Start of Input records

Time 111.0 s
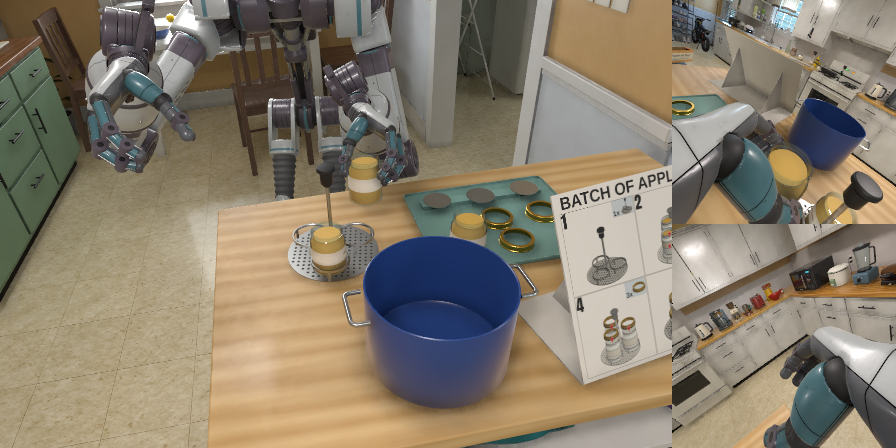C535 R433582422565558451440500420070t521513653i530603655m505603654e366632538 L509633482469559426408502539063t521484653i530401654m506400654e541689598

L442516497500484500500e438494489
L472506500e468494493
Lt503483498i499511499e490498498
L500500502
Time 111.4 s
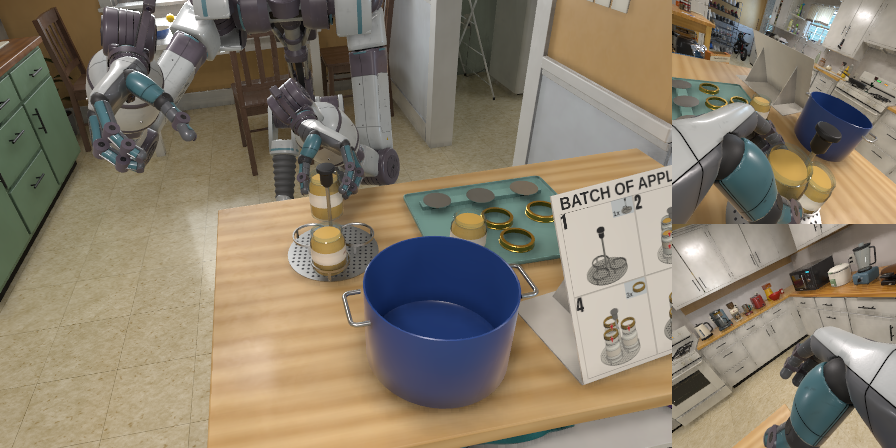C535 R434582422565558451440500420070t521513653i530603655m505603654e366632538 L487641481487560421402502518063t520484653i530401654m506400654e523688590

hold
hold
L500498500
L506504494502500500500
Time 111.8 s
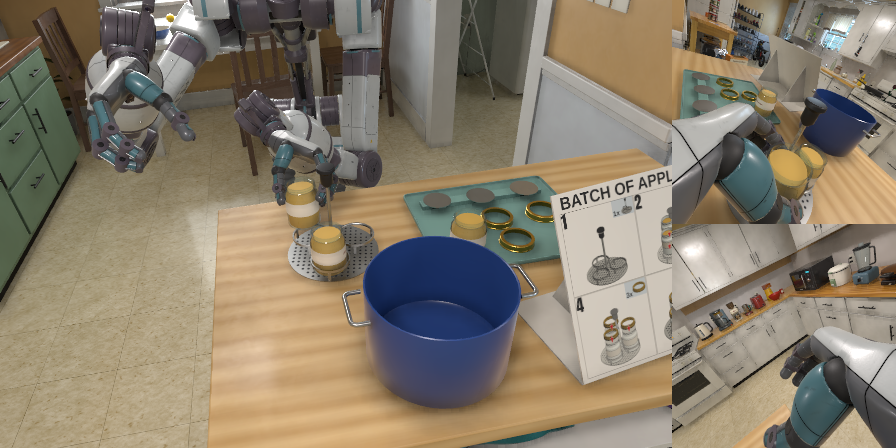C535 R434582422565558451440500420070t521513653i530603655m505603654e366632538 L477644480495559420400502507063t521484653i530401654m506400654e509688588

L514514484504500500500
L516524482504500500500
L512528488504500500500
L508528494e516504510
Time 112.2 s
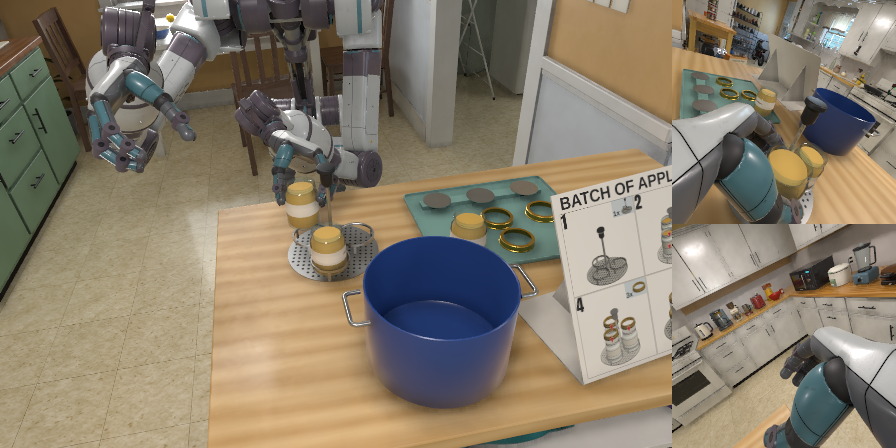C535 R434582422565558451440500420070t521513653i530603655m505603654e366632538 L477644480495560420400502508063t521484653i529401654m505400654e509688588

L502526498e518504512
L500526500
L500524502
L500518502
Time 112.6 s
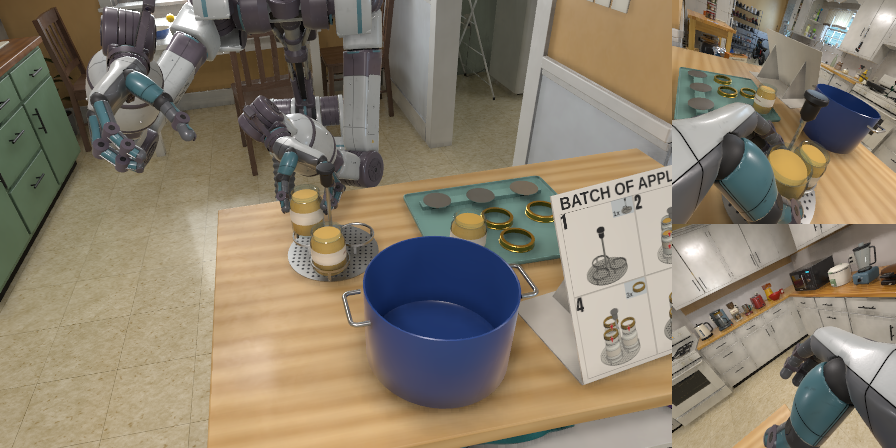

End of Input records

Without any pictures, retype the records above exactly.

Time 111.0 s
C535 R433582422565558451440500420070t521513653i530603655m505603654e366632538 L509633482469559426408502539063t521484653i530401654m506400654e541689598

L442516497500484500500e438494489
L472506500e468494493
Lt503483498i499511499e490498498
L500500502
Time 111.4 s
C535 R434582422565558451440500420070t521513653i530603655m505603654e366632538 L487641481487560421402502518063t520484653i530401654m506400654e523688590

hold
hold
L500498500
L506504494502500500500
Time 111.8 s
C535 R434582422565558451440500420070t521513653i530603655m505603654e366632538 L477644480495559420400502507063t521484653i530401654m506400654e509688588

L514514484504500500500
L516524482504500500500
L512528488504500500500
L508528494e516504510
Time 112.2 s
C535 R434582422565558451440500420070t521513653i530603655m505603654e366632538 L477644480495560420400502508063t521484653i529401654m505400654e509688588

L502526498e518504512
L500526500
L500524502
L500518502
Time 112.6 s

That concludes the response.